China, in short: handy primer for an informed perspective on then & now

Unless one is a serious student of Asian history or a Sinologist, most facts and perspectives about China are gathered piecemeal: people are informed through articles, reports, and even (sometimes unreliable) Wikipedia entries. On the other hand, China looms large, particularly in India, for obvious reasons: the ongoing troubles on the border and aggression in the Indo-Pacific, its emergence as an economic and military superpower, the ambitious Belt and Road initiative, the authoritarian turn under the leadership of Xi Jinping, and the aggressive “wolf warrior” diplomacy, among other developments make the new “superpower” an entity of great interest.

Linda Jaivin’s The Shortest History of China is an ambitious attempt to cover thousands of years of Chinese history and politics — from the mythic origins of the Han people through several dynasties, empires, and invasions to communism and finally, Xi’s China — in just about 250 pages.

For any lay reader looking for a basic and comprehensive overview of China’s history, as well as the cultural and “civilisational” themes that continue to find resonance in its politics today, Jaivin’s work serves the purpose.
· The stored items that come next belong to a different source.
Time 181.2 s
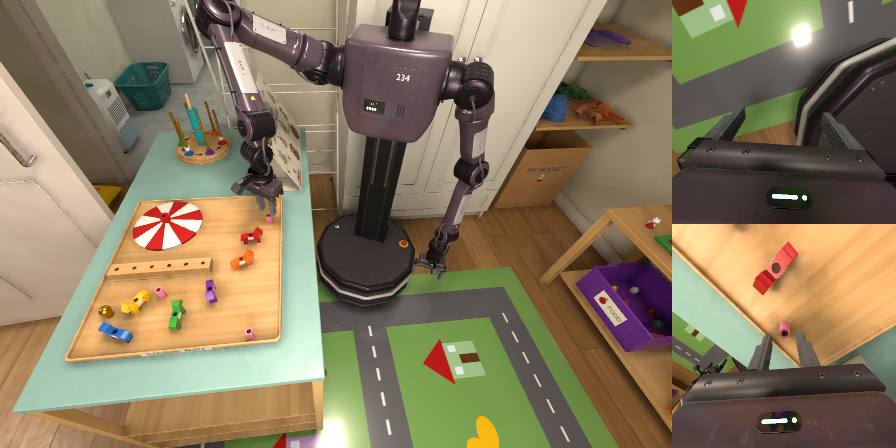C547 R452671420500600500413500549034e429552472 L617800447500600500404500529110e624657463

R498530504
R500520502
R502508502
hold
The first of the themes that emerge from the book is the tension between the country’s great religious-philosophical traditions and how they have been instrumental in politics, identity, and governance.
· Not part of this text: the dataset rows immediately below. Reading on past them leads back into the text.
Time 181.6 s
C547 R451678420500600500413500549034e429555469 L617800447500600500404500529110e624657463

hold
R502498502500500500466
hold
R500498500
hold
Confucianism aims for order and stability; Daoism is more esoteric, and is associated with spiritual fluidity. These two broad archetypes interact and compete with each other and against other systems like Buddhism and Hanfeizi’s legalism (from at least the ‘Warring States’ period, around the 5th to the 2nd centuries BC).
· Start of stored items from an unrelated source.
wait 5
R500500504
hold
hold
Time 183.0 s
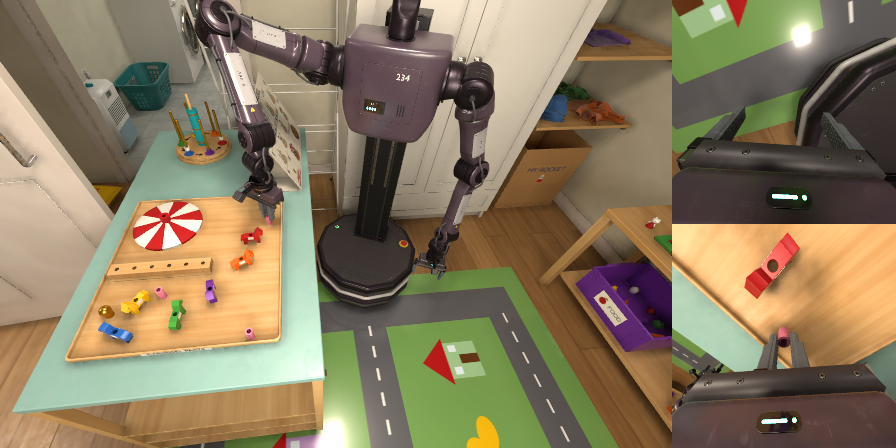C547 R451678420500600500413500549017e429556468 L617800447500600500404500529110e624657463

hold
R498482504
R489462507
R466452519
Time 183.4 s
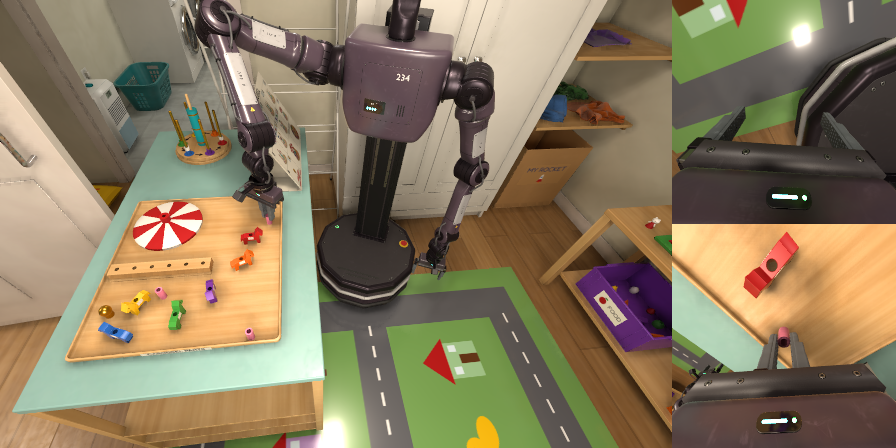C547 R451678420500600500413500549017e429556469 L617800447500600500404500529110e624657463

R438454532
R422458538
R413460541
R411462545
Echoes of these tensions — between order and freedom, the material and the spiritual, chaos and authoritarianism — can be seen in communist China as well.

Another recurring aspect of Chinese history that Jaivin brings out is the treatment of intellectuals. Given the philosophical-religious underpinnings of governments, political changes were often marked by persecution — including being exiled or killed — of scholars and the “scholar-bureaucrats” who formed the backbone of the country’s administration.

Echoes of this can be seen in the Cultural Revolution (1966 onward), when Mao Zedong and the Red Guards sought to demonise nearly all intellectuals after the failure of the Great Leap Forward (1958-62).

Jaivin also places great emphasis on classical culture, literature, and technological innovations, all of which are an essential part of Chinese identity even today.

However, contrary to what President Xi and the CPC try to project, Chinese history is not merely a story of continuity, marked by periods of “humiliation”, such as in the run-up to and after the Opium Wars. Nor does the “civilisational” Chinese culture overlap perfectly with the boundaries of the People’s Republic of China — and its various territorial claims.

Through figures and maps, Jaivin illustrates how the territory we know as China today has often been under different rulers, and how the Chinese people are diverse, and have been assimilated from various cultures and ethnicities.

While The Shortest History is unlikely to make the reader an expert on China, it can help formulate an informed perspective on current events, as well as see the echoes and archetypes of the past play out in contemporary politics and geopolitics.